In the book of Genesis there is a man named Jacob who had to wait and work for seven years before he could marry Rachel, the woman of his dreams, but he didn’t mind. The seven years seemed as only a few days to him because of the love he had for her. When you love someone the things you do for them are a joy not a sacrifice. I can’t help but relate as I think back on these ten years. Time has passed quickly, difficult things have been diluted and joy has been enhanced by her presence in my life.

Not that it’s been easy. Uprooting from the city and pioneering a multi-site church in rural America, a demanding schedule of outreach events, an allergy to complacency and having four kids along the way has kept our calendar packed and our life wild. Friction and conflict are frequent realities. Jennie and I have a great marriage today, but it’s not by accident and it didn’t happen on it’s own. We have worked hard and fought for it. We have invested in our friendship, cultivated it and as a result we get to enjoy the fruit.

On the one year anniversary of Lenya going to Heaven Jennie and I were standing in the cemetery holding each other and Alivia took a photo of the two of us. When I looked at it later it hit me that this is not what anyone has in mind when they dream about marriage. You usually think about all your plans for the future coming to pass. Thats why looks, chemistry, money, and things you have in common, are ranked so highly.

There’s nothing wrong with any of those things of course, but how will they be when life goes worse instead of better? I know that back when we were dating I never pictured us shedding tears over the grave of a child together. I pictured us kissing on the top of the Empire State Building and preaching the gospel ’til our last breath, our kids beside us like little arrows.

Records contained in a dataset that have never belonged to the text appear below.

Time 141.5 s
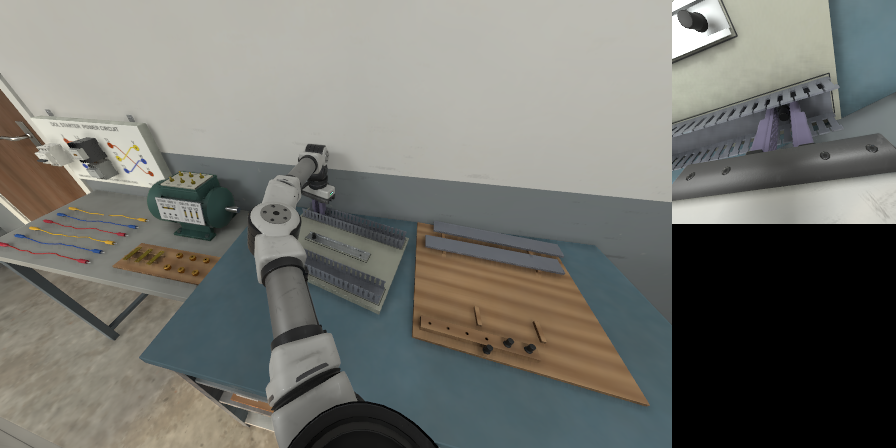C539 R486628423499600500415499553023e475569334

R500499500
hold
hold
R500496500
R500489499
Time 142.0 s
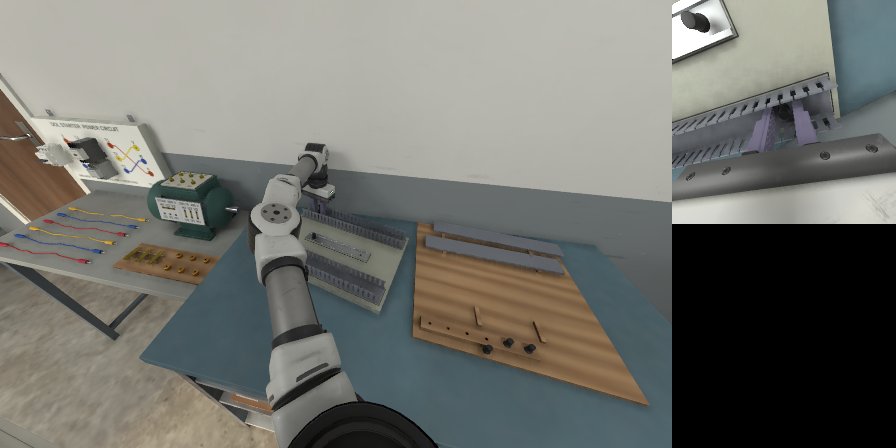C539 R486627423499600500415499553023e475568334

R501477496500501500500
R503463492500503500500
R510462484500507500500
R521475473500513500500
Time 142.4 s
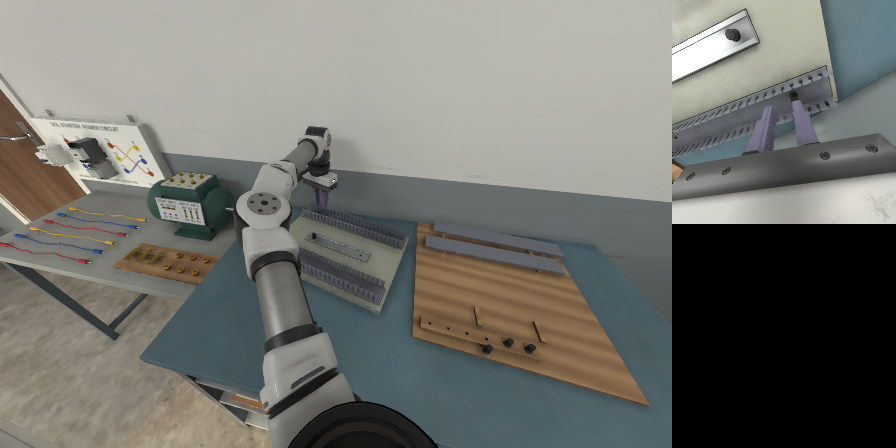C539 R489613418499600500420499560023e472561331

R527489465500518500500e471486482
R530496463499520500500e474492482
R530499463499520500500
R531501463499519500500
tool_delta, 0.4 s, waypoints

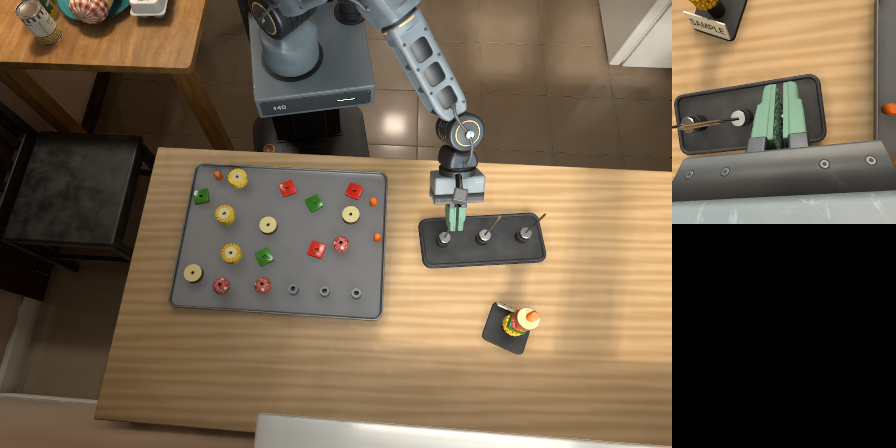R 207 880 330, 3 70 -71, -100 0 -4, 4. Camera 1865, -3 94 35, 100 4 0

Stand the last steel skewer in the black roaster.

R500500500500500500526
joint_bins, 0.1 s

The highest praise I can give to Jennie is that it has been an honor to suffer with her. It’s not the good times that show what is really inside, it takes pain filled moments to reveal character, and she has suffered magnificently. As it turns out our dreams and nightmares have come to pass together. We have kissed 102 floors above the twinkling lights of Manhattan, done ministry across the country together AND cried until we ran out of tears when one of our little arrows flew unexpectedly to heaven. In it all it has been a privilege to do so as the husband of Mrs. Jennie Lusko. There is no one I would want to hurt with, laugh with, scheme with, cry with, trail-blaze with, hold onto hope with or get old with more than her.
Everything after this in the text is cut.